7. They excavate to 13 meters above sea level, as the clay below is unsuitable for their use.

· There was one digger in the plant during the visit and 2 Volvo dumper trucks taking clay from the quarry. Each digger weighs 125 tonnes. The bucket can carry 45 tonnes. In the new plant there will be 2-3 diggers.

· There is currently a landfill site in the quarry for cement kiln dust (CKD). This is lined with boulder clay to prevent permeation of the alkalinity into the water table/surrounding soil/rock. Boulder clay is apparently virtually impermeable.

· This process is essentially putting back what they have removed from the ground during the quarrying process, but in a finer form. As the clay is impermeable there is very little water table movement.

· March 2005 – railway within the quarry itself closed, more economically viable to use dumper trucks now.

Proposed Pre-heater Tower/chimney

It is currently proposed that the base of the Pre-Heater tower be at 32 meters above sea level. It is then a further 40 meters to the top of the hill (72m asl) so the present plan of a Pre-Heater tower of 122 meters would protrude above the the top of the hill by 82 meters.

It may be feasible to sink the pre-heater tower further into the ground, meaning that less of the tower will protrude above the hill. It is understood however that this would cost Cemex more.

Another option may be to split the pre-heater tower (but not the chimney, see below) into 2 shorter sections, meaning the structures would not make such an unsightly visual impact, although they would still protrude by 21 meters if foundations were at 32 meters, (but potential for them to be completely concealed if foundations excavated to sea level.) There would still be a need for a tall chimney to carry the waste gases out. Suggestion to speak to Mr Monty Goding, Combustion Engineer, and member of the liaison committee to discuss this in more detail.

Rest of Plant

John Drayton photocopied for us the large scale drawing of the proposed new plant. There are many factory buildings of which the Silos are the most visually intrusive. The Clinker Silo needs a particular volume to be efficient, but the other silos are enormous for economic convenience rather than as a requirement of the design and could be smaller. Monty Goding should be consulted on the feasibility of there being more units of lower height.

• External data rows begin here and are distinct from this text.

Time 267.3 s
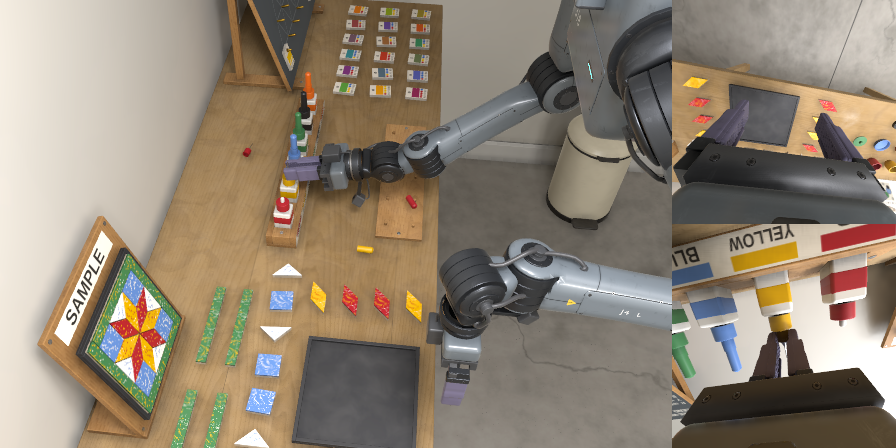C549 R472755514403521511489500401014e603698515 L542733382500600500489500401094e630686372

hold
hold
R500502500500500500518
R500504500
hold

The proposed plant has been angled in such a way that a large section of the hill between the existing quarry and the Haslingfield road would be removed. This seems unfortunate as the hill currently acts as a very efficient shield. Whatever Cemex build at low level within the excavated area of the present quarry is very well hidden by the curve of the hill and the mature woodland. Pressure should be put on Cemex to site their new plant so that the current topography acts as a shield from as many viewpoints as possible, and they should be prevented from quarrying out this protective flanking.

New road

· Cemex say that the new road will be cut into the hill in places to try to minimize visual impact and noise. We should ask for the whole of the hillside road to be deeply culverted, and also object if they plan street lights along this road, as these would be unsightly and add light pollution.

· The new road will be on a level to the North of Barrington (the current farm road from the big corner by the Drift). There are plans to construct a 3m hill like screen in front of this to minimise noise and visual impact. As well as this bund we should ask for a plantation of trees in the field to the south of the road.

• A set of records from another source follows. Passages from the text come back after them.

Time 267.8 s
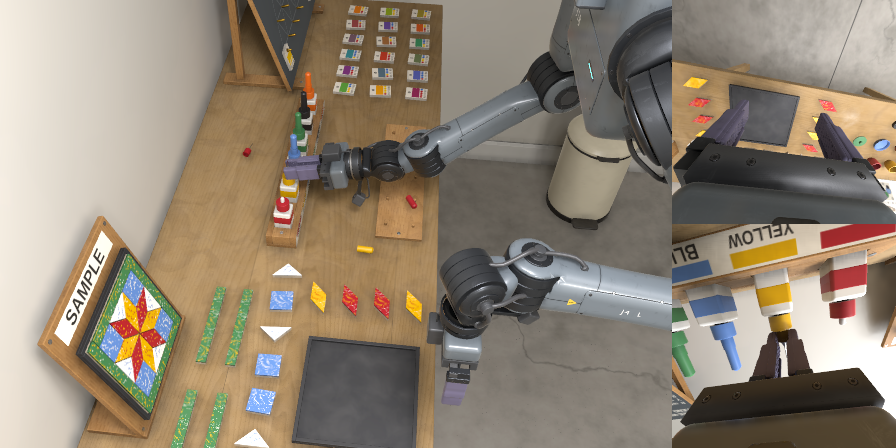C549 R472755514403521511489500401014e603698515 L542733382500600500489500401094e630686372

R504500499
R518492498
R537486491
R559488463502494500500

There will probably be a roundabout where the speed camera is currently located on the A603 to allow cement lorries access onto the road more safely.

Railway

A fuel train runs on average twice a week now, but as the track needs upgrading only 5 trucks can be mobilized at once. Cemex plan to improve the track so that a mainline locomotive can bring in a full train. They anticipate adding one train of cement each 24 hours (in both directions?). Each train is equivalent to 66 lorry movements. At present 75% of their current customer base have to be serviced by road, as only 25% have a railhead, but in future there will be train wagons that lift easily onto a lorry making rail delivery more flexible. There is likely to be pressure on Cemex to put as much transport as possible onto rail rather than road, so we must assume the railway usage will increase over time.

Noise

· From lorries

· From the plant which runs 24 hours

Quarrying at present uses a front loading shovel digger or 360 Bacco. In the new plant, this Bacco is likely to be larger. At present, 30 and 40 tonne dumper trucks are used to carry the chalk and clay out of the quarry to the plant. In the new quarry the chalk and clay will be put into a crusher and then a conveyer system to carry it to the new plant.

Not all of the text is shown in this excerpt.